The threat is not abstract. Without a unified entry ban, it is quite possible that individuals involved in atrocities in places like Bucha will one day be able to travel freely across Europe. Those who carried weapons there may later, under the same Schengen rules, board a train as ordinary passengers traveling from Warsaw to Berlin, Paris, or Amsterdam. If nothing changes, the security risks that Europe has already faced will recur – this time as a direct consequence of Russia's aggressive war.
Allowing these individuals to enter the Schengen zone or settle there after participating in the most brutal war in Europe since World War II would be a serious but preventable mistake – a mistake that would directly threaten the security and well-being of our citizens.
This is not speculation. We already see how Moscow uses all available means against the democratic West: diplomats are used to recruit agents of influence, migration is turned into a tool of pressure, and energy, disinformation, and criminal networks are used for blackmail.
Former members of the Russian armed forces pose a clear threat to internal security. They are fertile ground for recruitment by Russian intelligence services and can be used for sabotage, destabilization, cyberattacks, mobilization of extremists, and organized crime on European soil. This fully fits into Moscow's hybrid aggression scheme.
Heads of state and government of European countries must act immediately to protect our population and our societies. Participants in Russia's aggressive war should not be allowed to enter the European Union and undermine our internal security. Europe must impose a unified ban on the issuance of Schengen visas and residence permits to individuals who fought on the side of Russia in Ukraine.

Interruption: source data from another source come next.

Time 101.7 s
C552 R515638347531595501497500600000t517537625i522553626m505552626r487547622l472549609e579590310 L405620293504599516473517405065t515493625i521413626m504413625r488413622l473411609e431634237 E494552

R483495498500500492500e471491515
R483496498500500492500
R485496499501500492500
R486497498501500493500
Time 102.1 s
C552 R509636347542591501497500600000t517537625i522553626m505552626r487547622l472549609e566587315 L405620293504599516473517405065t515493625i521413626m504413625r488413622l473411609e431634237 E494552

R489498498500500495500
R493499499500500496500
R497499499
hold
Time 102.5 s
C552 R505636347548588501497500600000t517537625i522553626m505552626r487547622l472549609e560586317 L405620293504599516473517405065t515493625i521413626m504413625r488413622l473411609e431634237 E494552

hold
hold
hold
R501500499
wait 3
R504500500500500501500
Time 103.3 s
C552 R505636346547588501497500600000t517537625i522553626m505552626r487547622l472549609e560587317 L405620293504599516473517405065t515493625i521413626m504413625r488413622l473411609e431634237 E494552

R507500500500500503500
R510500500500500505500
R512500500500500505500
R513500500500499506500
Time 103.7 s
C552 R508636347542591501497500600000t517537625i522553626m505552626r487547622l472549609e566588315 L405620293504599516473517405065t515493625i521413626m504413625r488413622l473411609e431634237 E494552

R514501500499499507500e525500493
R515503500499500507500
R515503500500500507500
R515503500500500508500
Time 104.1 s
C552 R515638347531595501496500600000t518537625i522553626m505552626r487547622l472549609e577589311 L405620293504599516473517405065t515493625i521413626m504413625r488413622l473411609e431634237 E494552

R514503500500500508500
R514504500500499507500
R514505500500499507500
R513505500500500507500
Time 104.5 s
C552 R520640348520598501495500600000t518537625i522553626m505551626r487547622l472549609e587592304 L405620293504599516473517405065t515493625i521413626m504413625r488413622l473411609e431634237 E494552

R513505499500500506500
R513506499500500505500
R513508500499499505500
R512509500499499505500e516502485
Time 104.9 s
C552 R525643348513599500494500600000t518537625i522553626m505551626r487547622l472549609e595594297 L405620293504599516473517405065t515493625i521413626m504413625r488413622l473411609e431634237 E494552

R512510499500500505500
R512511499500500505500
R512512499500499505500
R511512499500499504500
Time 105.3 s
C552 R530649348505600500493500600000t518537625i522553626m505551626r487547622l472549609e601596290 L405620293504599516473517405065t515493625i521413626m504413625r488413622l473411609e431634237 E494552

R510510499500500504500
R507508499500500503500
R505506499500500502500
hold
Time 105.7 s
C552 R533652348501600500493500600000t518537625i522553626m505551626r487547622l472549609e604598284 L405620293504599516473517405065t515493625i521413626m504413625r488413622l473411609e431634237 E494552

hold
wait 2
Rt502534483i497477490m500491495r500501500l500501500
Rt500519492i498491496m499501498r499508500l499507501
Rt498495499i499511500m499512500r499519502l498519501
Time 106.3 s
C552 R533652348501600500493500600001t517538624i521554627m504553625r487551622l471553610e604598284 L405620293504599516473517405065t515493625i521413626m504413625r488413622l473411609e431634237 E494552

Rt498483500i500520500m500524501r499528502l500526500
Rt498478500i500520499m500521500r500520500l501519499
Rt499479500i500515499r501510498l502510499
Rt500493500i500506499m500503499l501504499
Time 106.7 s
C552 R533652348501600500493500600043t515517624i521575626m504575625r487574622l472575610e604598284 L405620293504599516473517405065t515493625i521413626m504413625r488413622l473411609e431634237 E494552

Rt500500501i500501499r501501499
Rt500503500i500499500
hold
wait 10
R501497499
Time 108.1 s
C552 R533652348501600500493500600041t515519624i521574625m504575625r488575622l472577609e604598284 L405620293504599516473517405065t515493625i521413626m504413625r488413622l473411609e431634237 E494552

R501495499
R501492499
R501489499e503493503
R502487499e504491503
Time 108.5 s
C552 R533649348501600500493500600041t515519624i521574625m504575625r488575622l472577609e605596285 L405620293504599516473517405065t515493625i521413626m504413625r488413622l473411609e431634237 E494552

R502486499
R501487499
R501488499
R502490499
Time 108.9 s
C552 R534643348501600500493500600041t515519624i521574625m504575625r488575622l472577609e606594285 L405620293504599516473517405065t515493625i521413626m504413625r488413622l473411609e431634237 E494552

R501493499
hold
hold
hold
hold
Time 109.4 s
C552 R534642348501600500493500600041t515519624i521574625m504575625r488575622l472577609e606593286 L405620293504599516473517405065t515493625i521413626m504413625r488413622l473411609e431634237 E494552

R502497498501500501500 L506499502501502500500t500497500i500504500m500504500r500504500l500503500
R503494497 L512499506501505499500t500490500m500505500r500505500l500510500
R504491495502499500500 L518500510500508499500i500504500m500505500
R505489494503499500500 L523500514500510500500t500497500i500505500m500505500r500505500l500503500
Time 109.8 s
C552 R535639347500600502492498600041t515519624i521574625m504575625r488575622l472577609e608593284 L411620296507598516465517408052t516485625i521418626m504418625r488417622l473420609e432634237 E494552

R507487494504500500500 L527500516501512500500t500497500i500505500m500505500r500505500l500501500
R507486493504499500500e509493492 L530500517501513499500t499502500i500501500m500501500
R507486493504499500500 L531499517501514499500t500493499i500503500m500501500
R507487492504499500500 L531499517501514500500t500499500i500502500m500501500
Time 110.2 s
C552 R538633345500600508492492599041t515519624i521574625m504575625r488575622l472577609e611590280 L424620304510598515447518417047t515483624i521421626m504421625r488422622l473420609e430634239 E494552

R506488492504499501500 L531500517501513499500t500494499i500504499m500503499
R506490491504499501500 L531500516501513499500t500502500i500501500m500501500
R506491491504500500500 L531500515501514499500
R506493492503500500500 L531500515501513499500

This is not collective punishment, but holding individuals accountable. Participation in an aggressive war is not a neutral act. International law is crystal clear, and trust in Europe depends on the alignment of its principles and actions.
Estonia has already taken the first decisive step by imposing a ban on entry to the Schengen zone for 261 individuals involved in Russia's war against Ukraine. A ban extending across the entire Schengen zone would also send a clear political signal: aggression has long-term consequences. One cannot commit atrocities against a neighboring country and then expect to enjoy European freedoms, prosperity, and security.
This is about protection – protecting our citizens, our democratic institutions, and the rules-based order that unites Europe. As a priority, EU member states must implement a comprehensive entry ban and deny visas and residence permits to all identified Russian citizens who participated in the aggressive war against Ukraine.
Those who participated in Russia's aggressive war cannot be treated as ordinary travelers in free Europe. The security of Europe demands clarity, unity, and determination – and the moment for action has come.